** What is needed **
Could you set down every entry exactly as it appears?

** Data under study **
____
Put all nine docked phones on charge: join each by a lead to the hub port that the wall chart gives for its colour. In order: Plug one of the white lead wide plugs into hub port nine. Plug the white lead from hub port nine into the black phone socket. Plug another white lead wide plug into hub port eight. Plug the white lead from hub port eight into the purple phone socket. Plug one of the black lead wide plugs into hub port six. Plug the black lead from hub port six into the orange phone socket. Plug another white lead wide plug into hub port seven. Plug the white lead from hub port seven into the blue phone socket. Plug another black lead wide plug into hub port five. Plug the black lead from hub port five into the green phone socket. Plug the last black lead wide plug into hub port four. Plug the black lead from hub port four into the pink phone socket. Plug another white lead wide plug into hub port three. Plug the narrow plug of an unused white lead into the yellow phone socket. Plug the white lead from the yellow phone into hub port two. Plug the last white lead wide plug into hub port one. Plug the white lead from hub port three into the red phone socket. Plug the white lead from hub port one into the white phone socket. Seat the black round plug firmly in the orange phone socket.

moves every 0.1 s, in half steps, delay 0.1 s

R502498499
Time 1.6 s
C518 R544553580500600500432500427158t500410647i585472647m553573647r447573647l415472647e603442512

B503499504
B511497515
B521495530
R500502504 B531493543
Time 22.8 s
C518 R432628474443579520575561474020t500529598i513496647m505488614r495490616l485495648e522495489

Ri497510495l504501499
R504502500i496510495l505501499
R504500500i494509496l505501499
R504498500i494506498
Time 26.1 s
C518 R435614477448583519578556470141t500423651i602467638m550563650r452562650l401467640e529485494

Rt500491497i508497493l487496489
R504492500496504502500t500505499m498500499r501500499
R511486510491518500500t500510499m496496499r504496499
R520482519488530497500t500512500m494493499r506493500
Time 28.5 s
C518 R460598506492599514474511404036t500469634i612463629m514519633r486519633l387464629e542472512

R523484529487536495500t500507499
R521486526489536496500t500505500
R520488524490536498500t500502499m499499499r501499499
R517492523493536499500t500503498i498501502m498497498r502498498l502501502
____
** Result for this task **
Put all nine docked phones on charge: join each by a lead to the hub port that the wall chart gives for its colour. In order: Plug one of the white lead wide plugs into hub port nine. Plug the white lead from hub port nine into the black phone socket. Plug another white lead wide plug into hub port eight. Plug the white lead from hub port eight into the purple phone socket. Plug one of the black lead wide plugs into hub port six. Plug the black lead from hub port six into the orange phone socket. Plug another white lead wide plug into hub port seven. Plug the white lead from hub port seven into the blue phone socket. Plug another black lead wide plug into hub port five. Plug the black lead from hub port five into the green phone socket. Plug the last black lead wide plug into hub port four. Plug the black lead from hub port four into the pink phone socket. Plug another white lead wide plug into hub port three. Plug the narrow plug of an unused white lead into the yellow phone socket. Plug the white lead from the yellow phone into hub port two. Plug the last white lead wide plug into hub port one. Plug the white lead from hub port three into the red phone socket. Plug the white lead from hub port one into the white phone socket. Seat the black round plug firmly in the orange phone socket.

moves every 0.1 s, in half steps, delay 0.1 s

R502498499
Time 1.6 s
C518 R544553580500600500432500427158t500410647i585472647m553573647r447573647l415472647e603442512

B503499504
B511497515
B521495530
R500502504 B531493543
Time 22.8 s
C518 R432628474443579520575561474020t500529598i513496647m505488614r495490616l485495648e522495489

Ri497510495l504501499
R504502500i496510495l505501499
R504500500i494509496l505501499
R504498500i494506498
Time 26.1 s
C518 R435614477448583519578556470141t500423651i602467638m550563650r452562650l401467640e529485494

Rt500491497i508497493l487496489
R504492500496504502500t500505499m498500499r501500499
R511486510491518500500t500510499m496496499r504496499
R520482519488530497500t500512500m494493499r506493500
Time 28.5 s
C518 R460598506492599514474511404036t500469634i612463629m514519633r486519633l387464629e542472512

R523484529487536495500t500507499
R521486526489536496500t500505500
R520488524490536498500t500502499m499499499r501499499
R517492523493536499500t500503498i498501502m498497498r502498498l502501502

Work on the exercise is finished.